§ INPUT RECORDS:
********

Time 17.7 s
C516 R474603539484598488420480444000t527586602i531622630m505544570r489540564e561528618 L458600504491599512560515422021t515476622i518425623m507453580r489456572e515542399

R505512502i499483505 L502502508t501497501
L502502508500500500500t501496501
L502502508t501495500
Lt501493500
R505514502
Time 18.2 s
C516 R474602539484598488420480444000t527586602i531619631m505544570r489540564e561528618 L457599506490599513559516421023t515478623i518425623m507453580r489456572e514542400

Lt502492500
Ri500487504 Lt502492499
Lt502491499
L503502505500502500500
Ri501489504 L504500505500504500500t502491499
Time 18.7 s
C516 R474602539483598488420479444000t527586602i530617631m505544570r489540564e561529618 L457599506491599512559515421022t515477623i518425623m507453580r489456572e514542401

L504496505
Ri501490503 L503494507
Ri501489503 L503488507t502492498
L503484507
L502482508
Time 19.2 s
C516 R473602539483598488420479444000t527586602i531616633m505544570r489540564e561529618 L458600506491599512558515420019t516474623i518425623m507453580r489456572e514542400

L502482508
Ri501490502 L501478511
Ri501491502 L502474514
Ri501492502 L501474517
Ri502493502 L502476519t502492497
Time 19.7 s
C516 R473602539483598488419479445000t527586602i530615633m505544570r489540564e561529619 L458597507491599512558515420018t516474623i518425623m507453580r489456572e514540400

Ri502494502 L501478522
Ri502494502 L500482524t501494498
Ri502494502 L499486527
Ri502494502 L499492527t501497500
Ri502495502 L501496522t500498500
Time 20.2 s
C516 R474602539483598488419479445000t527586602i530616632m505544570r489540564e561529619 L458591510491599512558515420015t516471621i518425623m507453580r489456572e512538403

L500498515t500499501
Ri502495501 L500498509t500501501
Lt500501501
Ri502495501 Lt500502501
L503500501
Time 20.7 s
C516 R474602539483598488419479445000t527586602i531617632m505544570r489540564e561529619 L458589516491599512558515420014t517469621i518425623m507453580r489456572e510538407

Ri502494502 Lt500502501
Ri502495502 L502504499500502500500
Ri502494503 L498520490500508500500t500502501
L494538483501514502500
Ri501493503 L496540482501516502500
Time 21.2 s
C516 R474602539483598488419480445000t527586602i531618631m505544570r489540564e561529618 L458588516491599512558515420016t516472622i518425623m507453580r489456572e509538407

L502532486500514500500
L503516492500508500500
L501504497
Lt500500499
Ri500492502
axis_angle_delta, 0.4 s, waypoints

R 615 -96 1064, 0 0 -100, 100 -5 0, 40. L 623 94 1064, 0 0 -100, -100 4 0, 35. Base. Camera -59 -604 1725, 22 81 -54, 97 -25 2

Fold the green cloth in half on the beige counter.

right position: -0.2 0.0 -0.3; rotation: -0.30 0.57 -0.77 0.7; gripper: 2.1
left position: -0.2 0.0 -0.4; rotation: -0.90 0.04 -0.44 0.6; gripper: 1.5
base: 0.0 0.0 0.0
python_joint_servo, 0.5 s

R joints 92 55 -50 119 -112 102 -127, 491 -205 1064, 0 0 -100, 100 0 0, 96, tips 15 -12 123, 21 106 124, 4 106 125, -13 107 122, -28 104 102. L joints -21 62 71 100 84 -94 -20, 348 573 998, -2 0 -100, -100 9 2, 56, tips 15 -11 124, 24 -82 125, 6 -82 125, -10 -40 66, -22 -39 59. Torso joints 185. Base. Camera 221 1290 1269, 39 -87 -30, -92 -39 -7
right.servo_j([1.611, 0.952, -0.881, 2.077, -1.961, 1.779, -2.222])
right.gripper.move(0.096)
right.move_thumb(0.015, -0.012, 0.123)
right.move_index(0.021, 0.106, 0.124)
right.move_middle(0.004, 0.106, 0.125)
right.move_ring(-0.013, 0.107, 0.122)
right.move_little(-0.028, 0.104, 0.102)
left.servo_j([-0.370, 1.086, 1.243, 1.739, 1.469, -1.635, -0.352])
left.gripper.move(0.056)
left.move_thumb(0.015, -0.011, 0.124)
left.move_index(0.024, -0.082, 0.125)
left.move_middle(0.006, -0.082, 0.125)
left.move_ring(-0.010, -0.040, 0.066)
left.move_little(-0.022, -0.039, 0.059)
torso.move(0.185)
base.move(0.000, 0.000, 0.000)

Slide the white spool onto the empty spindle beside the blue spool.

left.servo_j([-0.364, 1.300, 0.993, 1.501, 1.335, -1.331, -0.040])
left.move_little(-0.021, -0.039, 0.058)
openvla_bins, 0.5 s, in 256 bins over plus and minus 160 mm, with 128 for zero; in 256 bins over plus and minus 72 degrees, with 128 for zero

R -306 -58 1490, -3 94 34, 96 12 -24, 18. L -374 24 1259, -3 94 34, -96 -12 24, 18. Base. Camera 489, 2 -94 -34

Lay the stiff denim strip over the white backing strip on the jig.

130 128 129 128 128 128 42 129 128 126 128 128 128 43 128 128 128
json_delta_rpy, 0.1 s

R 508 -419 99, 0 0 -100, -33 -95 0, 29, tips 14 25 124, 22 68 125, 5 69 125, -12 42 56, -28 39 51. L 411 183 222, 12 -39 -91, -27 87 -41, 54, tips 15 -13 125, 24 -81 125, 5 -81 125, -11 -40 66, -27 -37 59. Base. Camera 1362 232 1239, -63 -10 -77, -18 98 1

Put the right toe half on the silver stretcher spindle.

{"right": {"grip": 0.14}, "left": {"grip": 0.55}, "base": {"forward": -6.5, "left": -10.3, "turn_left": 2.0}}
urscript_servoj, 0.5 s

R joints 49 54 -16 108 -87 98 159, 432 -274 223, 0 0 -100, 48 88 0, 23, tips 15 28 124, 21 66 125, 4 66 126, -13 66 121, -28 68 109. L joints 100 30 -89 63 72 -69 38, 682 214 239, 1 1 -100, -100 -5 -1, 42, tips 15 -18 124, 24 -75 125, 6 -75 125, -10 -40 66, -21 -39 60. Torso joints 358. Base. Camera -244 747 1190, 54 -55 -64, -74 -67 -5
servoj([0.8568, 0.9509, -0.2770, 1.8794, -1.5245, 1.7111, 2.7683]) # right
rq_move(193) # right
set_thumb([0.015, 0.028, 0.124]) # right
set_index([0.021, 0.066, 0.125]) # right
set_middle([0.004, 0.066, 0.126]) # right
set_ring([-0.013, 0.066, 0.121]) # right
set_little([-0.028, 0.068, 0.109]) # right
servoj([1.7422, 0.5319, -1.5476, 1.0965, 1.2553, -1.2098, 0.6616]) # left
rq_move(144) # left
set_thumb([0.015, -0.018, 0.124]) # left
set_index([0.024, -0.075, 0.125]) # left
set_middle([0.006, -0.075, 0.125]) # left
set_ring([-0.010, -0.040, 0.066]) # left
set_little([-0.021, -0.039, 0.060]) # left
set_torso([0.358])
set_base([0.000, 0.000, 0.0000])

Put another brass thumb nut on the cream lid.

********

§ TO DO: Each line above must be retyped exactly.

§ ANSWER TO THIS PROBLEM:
Time 17.7 s
C516 R474603539484598488420480444000t527586602i531622630m505544570r489540564e561528618 L458600504491599512560515422021t515476622i518425623m507453580r489456572e515542399

R505512502i499483505 L502502508t501497501
L502502508500500500500t501496501
L502502508t501495500
Lt501493500
R505514502
Time 18.2 s
C516 R474602539484598488420480444000t527586602i531619631m505544570r489540564e561528618 L457599506490599513559516421023t515478623i518425623m507453580r489456572e514542400

Lt502492500
Ri500487504 Lt502492499
Lt502491499
L503502505500502500500
Ri501489504 L504500505500504500500t502491499
Time 18.7 s
C516 R474602539483598488420479444000t527586602i530617631m505544570r489540564e561529618 L457599506491599512559515421022t515477623i518425623m507453580r489456572e514542401

L504496505
Ri501490503 L503494507
Ri501489503 L503488507t502492498
L503484507
L502482508
Time 19.2 s
C516 R473602539483598488420479444000t527586602i531616633m505544570r489540564e561529618 L458600506491599512558515420019t516474623i518425623m507453580r489456572e514542400

L502482508
Ri501490502 L501478511
Ri501491502 L502474514
Ri501492502 L501474517
Ri502493502 L502476519t502492497
Time 19.7 s
C516 R473602539483598488419479445000t527586602i530615633m505544570r489540564e561529619 L458597507491599512558515420018t516474623i518425623m507453580r489456572e514540400

Ri502494502 L501478522
Ri502494502 L500482524t501494498
Ri502494502 L499486527
Ri502494502 L499492527t501497500
Ri502495502 L501496522t500498500
Time 20.2 s
C516 R474602539483598488419479445000t527586602i530616632m505544570r489540564e561529619 L458591510491599512558515420015t516471621i518425623m507453580r489456572e512538403

L500498515t500499501
Ri502495501 L500498509t500501501
Lt500501501
Ri502495501 Lt500502501
L503500501
Time 20.7 s
C516 R474602539483598488419479445000t527586602i531617632m505544570r489540564e561529619 L458589516491599512558515420014t517469621i518425623m507453580r489456572e510538407

Ri502494502 Lt500502501
Ri502495502 L502504499500502500500
Ri502494503 L498520490500508500500t500502501
L494538483501514502500
Ri501493503 L496540482501516502500
Time 21.2 s
C516 R474602539483598488419480445000t527586602i531618631m505544570r489540564e561529618 L458588516491599512558515420016t516472622i518425623m507453580r489456572e509538407

L502532486500514500500
L503516492500508500500
L501504497
Lt500500499
Ri500492502
axis_angle_delta, 0.4 s, waypoints

R 615 -96 1064, 0 0 -100, 100 -5 0, 40. L 623 94 1064, 0 0 -100, -100 4 0, 35. Base. Camera -59 -604 1725, 22 81 -54, 97 -25 2

Fold the green cloth in half on the beige counter.

right position: -0.2 0.0 -0.3; rotation: -0.30 0.57 -0.77 0.7; gripper: 2.1
left position: -0.2 0.0 -0.4; rotation: -0.90 0.04 -0.44 0.6; gripper: 1.5
base: 0.0 0.0 0.0
python_joint_servo, 0.5 s

R joints 92 55 -50 119 -112 102 -127, 491 -205 1064, 0 0 -100, 100 0 0, 96, tips 15 -12 123, 21 106 124, 4 106 125, -13 107 122, -28 104 102. L joints -21 62 71 100 84 -94 -20, 348 573 998, -2 0 -100, -100 9 2, 56, tips 15 -11 124, 24 -82 125, 6 -82 125, -10 -40 66, -22 -39 59. Torso joints 185. Base. Camera 221 1290 1269, 39 -87 -30, -92 -39 -7
right.servo_j([1.611, 0.952, -0.881, 2.077, -1.961, 1.779, -2.222])
right.gripper.move(0.096)
right.move_thumb(0.015, -0.012, 0.123)
right.move_index(0.021, 0.106, 0.124)
right.move_middle(0.004, 0.106, 0.125)
right.move_ring(-0.013, 0.107, 0.122)
right.move_little(-0.028, 0.104, 0.102)
left.servo_j([-0.370, 1.086, 1.243, 1.739, 1.469, -1.635, -0.352])
left.gripper.move(0.056)
left.move_thumb(0.015, -0.011, 0.124)
left.move_index(0.024, -0.082, 0.125)
left.move_middle(0.006, -0.082, 0.125)
left.move_ring(-0.010, -0.040, 0.066)
left.move_little(-0.022, -0.039, 0.059)
torso.move(0.185)
base.move(0.000, 0.000, 0.000)

Slide the white spool onto the empty spindle beside the blue spool.

left.servo_j([-0.364, 1.300, 0.993, 1.501, 1.335, -1.331, -0.040])
left.move_little(-0.021, -0.039, 0.058)
openvla_bins, 0.5 s, in 256 bins over plus and minus 160 mm, with 128 for zero; in 256 bins over plus and minus 72 degrees, with 128 for zero

R -306 -58 1490, -3 94 34, 96 12 -24, 18. L -374 24 1259, -3 94 34, -96 -12 24, 18. Base. Camera 489, 2 -94 -34

Lay the stiff denim strip over the white backing strip on the jig.

130 128 129 128 128 128 42 129 128 126 128 128 128 43 128 128 128
json_delta_rpy, 0.1 s

R 508 -419 99, 0 0 -100, -33 -95 0, 29, tips 14 25 124, 22 68 125, 5 69 125, -12 42 56, -28 39 51. L 411 183 222, 12 -39 -91, -27 87 -41, 54, tips 15 -13 125, 24 -81 125, 5 -81 125, -11 -40 66, -27 -37 59. Base. Camera 1362 232 1239, -63 -10 -77, -18 98 1

Put the right toe half on the silver stretcher spindle.

{"right": {"grip": 0.14}, "left": {"grip": 0.55}, "base": {"forward": -6.5, "left": -10.3, "turn_left": 2.0}}
urscript_servoj, 0.5 s

R joints 49 54 -16 108 -87 98 159, 432 -274 223, 0 0 -100, 48 88 0, 23, tips 15 28 124, 21 66 125, 4 66 126, -13 66 121, -28 68 109. L joints 100 30 -89 63 72 -69 38, 682 214 239, 1 1 -100, -100 -5 -1, 42, tips 15 -18 124, 24 -75 125, 6 -75 125, -10 -40 66, -21 -39 60. Torso joints 358. Base. Camera -244 747 1190, 54 -55 -64, -74 -67 -5
servoj([0.8568, 0.9509, -0.2770, 1.8794, -1.5245, 1.7111, 2.7683]) # right
rq_move(193) # right
set_thumb([0.015, 0.028, 0.124]) # right
set_index([0.021, 0.066, 0.125]) # right
set_middle([0.004, 0.066, 0.126]) # right
set_ring([-0.013, 0.066, 0.121]) # right
set_little([-0.028, 0.068, 0.109]) # right
servoj([1.7422, 0.5319, -1.5476, 1.0965, 1.2553, -1.2098, 0.6616]) # left
rq_move(144) # left
set_thumb([0.015, -0.018, 0.124]) # left
set_index([0.024, -0.075, 0.125]) # left
set_middle([0.006, -0.075, 0.125]) # left
set_ring([-0.010, -0.040, 0.066]) # left
set_little([-0.021, -0.039, 0.060]) # left
set_torso([0.358])
set_base([0.000, 0.000, 0.0000])

Put another brass thumb nut on the cream lid.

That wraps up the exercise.